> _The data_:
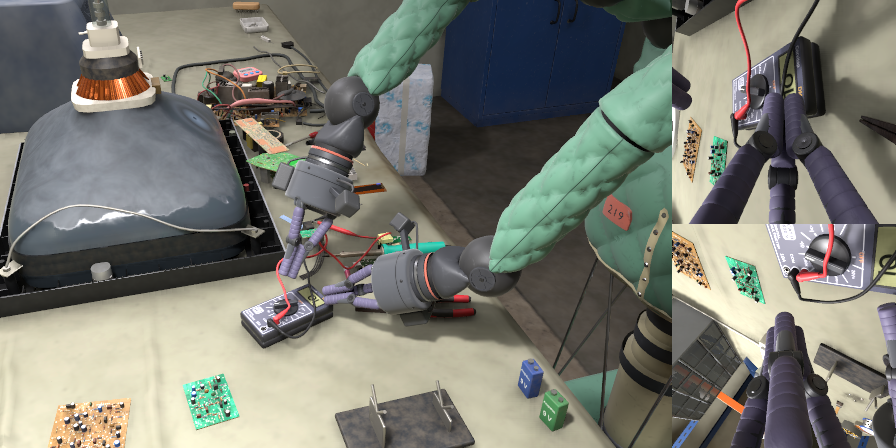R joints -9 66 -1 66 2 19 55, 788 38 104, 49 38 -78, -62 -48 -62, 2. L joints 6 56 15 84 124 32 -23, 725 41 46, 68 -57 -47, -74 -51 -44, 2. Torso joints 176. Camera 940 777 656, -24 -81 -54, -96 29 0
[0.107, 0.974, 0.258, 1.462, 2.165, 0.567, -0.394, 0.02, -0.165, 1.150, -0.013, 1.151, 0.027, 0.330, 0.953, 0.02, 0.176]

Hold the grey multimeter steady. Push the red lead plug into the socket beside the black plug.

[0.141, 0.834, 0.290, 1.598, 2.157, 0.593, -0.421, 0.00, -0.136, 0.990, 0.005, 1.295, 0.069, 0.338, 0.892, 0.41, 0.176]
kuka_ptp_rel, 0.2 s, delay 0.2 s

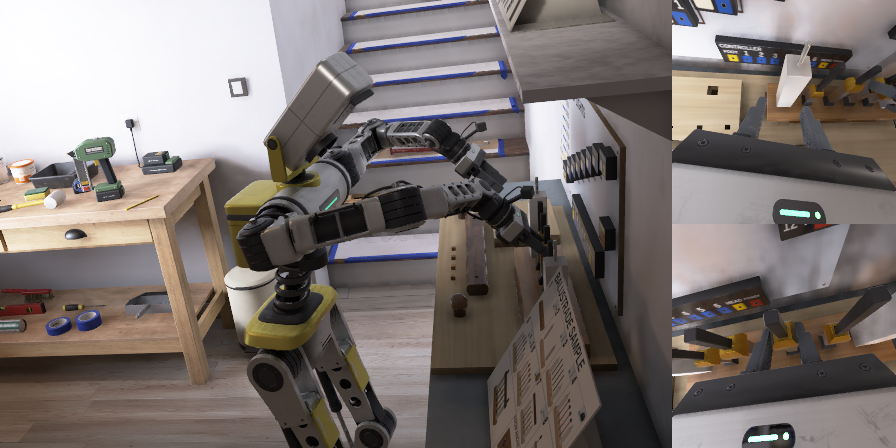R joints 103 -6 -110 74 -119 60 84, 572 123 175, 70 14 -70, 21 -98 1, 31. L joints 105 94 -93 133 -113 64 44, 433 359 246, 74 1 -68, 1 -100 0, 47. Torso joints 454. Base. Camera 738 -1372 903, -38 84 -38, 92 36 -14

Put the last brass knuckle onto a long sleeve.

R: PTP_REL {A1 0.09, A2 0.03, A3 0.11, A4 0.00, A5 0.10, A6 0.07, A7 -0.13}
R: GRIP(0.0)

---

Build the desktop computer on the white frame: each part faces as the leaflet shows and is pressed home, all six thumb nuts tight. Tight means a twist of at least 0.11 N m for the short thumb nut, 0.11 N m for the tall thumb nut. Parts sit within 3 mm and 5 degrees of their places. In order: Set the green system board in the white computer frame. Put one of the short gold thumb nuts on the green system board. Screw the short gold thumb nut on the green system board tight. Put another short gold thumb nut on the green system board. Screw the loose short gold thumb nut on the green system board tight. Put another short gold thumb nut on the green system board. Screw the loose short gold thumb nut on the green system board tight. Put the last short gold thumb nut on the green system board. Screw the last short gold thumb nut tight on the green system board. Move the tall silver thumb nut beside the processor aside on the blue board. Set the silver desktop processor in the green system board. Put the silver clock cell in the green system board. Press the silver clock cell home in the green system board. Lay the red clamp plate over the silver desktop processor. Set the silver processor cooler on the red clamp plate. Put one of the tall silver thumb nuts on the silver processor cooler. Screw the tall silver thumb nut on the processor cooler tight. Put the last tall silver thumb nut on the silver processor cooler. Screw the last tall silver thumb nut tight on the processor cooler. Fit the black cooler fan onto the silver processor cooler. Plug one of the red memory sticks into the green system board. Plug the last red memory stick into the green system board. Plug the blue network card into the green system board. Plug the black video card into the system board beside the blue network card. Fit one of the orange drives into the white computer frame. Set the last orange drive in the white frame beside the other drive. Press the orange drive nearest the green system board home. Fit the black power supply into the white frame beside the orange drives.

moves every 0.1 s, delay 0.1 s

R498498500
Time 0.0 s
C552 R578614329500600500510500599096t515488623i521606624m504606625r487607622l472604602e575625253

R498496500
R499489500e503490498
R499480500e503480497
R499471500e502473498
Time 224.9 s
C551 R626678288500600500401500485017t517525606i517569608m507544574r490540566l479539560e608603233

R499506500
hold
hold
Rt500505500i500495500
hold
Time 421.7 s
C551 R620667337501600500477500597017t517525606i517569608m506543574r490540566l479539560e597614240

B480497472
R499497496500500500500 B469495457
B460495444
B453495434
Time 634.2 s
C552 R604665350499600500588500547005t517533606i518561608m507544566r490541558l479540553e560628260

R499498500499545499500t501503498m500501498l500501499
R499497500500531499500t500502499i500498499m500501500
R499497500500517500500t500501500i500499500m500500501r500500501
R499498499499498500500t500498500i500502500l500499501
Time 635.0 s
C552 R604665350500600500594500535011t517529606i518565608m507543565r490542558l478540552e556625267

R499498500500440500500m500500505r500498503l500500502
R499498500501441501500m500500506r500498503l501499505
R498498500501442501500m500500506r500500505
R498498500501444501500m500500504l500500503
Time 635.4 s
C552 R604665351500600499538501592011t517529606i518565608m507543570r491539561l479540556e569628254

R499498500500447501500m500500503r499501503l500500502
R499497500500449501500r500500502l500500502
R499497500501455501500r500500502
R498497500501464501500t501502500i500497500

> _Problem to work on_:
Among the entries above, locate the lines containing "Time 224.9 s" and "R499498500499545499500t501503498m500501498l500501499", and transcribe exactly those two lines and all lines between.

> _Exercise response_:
Time 224.9 s
C551 R626678288500600500401500485017t517525606i517569608m507544574r490540566l479539560e608603233

R499506500
hold
hold
Rt500505500i500495500
hold
Time 421.7 s
C551 R620667337501600500477500597017t517525606i517569608m506543574r490540566l479539560e597614240

B480497472
R499497496500500500500 B469495457
B460495444
B453495434
Time 634.2 s
C552 R604665350499600500588500547005t517533606i518561608m507544566r490541558l479540553e560628260

R499498500499545499500t501503498m500501498l500501499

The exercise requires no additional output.